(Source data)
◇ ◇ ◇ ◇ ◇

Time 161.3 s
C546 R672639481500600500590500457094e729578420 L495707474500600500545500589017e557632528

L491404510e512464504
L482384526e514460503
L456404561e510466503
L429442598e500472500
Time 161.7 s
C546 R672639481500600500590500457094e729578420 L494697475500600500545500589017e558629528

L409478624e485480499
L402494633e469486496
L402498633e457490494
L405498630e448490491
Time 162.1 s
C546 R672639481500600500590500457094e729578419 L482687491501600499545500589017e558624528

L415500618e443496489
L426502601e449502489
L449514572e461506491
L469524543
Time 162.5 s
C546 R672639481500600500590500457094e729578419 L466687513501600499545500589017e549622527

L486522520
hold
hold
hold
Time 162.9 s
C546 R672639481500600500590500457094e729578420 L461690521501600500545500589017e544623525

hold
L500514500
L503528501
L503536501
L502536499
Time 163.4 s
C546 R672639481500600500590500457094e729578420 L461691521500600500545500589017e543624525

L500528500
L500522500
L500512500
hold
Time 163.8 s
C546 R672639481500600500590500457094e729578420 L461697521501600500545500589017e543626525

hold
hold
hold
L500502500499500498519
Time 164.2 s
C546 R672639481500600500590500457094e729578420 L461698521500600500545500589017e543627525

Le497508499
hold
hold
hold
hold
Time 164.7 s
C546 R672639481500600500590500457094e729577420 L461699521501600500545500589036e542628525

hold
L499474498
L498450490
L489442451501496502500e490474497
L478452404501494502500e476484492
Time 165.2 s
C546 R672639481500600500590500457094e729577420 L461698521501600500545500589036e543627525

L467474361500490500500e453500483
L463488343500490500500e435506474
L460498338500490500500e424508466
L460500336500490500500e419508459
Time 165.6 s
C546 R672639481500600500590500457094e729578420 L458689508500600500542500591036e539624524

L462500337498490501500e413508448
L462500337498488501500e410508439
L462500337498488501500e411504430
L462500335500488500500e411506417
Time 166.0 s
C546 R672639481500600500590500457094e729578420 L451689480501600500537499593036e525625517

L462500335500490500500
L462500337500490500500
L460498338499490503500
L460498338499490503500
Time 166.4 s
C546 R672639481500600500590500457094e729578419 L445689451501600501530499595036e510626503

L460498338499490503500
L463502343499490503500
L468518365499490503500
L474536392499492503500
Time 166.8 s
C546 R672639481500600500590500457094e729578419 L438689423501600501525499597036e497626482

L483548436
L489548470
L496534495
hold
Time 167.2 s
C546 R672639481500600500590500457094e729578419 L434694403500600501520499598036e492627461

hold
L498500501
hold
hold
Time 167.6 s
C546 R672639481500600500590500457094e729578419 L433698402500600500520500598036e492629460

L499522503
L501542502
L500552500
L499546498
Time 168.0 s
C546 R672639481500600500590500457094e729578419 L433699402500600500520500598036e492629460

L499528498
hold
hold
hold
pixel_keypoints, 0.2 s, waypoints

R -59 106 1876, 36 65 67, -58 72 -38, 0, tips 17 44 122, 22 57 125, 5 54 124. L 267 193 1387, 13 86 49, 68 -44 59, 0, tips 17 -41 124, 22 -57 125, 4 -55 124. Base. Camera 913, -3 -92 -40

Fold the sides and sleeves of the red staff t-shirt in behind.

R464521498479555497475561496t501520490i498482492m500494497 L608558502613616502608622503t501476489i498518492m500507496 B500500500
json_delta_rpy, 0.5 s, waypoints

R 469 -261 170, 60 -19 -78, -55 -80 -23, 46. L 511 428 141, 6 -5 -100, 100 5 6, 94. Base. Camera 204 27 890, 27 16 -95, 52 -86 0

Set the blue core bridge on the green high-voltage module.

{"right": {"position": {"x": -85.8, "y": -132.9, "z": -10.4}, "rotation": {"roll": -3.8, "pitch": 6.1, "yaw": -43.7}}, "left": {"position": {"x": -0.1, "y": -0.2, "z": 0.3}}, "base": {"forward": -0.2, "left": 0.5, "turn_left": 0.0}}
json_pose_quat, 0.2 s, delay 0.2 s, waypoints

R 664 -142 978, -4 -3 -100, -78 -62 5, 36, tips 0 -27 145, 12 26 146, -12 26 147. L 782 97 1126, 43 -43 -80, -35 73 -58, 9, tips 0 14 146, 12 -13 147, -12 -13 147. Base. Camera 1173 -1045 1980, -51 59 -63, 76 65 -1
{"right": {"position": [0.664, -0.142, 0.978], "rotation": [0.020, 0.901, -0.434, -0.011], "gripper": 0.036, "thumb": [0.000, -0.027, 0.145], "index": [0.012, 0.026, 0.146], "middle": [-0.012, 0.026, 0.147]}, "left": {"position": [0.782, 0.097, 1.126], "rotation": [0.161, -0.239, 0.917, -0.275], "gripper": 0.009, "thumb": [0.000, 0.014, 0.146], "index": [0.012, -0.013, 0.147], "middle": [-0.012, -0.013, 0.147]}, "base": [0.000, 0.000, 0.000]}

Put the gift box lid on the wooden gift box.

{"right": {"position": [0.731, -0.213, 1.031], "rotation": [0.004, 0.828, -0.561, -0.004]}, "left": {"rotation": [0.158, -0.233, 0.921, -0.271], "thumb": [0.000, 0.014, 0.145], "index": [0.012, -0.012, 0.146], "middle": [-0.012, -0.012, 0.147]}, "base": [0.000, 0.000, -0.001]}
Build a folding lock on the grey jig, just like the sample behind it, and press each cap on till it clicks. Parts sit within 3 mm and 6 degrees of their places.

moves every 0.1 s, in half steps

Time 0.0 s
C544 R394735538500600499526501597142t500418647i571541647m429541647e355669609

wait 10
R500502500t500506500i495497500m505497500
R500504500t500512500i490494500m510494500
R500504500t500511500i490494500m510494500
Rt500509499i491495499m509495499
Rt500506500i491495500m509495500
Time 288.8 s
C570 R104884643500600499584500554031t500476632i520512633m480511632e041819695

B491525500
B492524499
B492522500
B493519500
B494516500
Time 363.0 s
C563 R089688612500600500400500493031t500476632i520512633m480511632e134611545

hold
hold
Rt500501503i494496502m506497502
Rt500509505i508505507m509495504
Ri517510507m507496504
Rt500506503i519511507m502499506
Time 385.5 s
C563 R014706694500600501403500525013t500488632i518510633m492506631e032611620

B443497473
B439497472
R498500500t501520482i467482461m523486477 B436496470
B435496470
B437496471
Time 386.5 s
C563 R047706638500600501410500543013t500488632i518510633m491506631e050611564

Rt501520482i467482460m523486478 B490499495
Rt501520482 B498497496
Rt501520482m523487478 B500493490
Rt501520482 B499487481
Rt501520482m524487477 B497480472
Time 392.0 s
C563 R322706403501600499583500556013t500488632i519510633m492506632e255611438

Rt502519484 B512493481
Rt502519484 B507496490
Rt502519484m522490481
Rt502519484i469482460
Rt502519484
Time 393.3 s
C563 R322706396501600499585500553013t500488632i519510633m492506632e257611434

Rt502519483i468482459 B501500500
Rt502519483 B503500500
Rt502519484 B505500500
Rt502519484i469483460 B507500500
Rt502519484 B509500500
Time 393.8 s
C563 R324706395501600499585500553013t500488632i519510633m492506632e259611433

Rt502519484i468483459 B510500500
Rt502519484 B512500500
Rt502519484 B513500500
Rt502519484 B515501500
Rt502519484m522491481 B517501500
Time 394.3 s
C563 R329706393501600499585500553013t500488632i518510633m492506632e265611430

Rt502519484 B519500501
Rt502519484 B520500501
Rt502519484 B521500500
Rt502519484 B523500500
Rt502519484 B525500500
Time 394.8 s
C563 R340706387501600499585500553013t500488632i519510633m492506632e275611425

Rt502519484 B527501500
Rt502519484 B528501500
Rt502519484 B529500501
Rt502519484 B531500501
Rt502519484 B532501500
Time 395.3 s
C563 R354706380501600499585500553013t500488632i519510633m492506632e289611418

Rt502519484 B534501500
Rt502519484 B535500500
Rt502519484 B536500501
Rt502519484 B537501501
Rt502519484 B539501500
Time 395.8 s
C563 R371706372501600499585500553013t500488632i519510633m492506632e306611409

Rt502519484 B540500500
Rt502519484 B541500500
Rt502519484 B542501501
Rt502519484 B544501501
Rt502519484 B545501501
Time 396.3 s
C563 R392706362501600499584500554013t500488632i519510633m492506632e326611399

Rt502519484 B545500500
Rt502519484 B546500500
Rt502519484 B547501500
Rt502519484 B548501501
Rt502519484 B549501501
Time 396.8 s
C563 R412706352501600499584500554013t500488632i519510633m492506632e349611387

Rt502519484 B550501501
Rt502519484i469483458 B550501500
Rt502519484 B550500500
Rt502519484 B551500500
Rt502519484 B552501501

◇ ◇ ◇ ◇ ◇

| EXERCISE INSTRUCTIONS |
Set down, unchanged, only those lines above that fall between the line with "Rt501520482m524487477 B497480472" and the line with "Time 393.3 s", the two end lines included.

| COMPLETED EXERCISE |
Rt501520482m524487477 B497480472
Time 392.0 s
C563 R322706403501600499583500556013t500488632i519510633m492506632e255611438

Rt502519484 B512493481
Rt502519484 B507496490
Rt502519484m522490481
Rt502519484i469482460
Rt502519484
Time 393.3 s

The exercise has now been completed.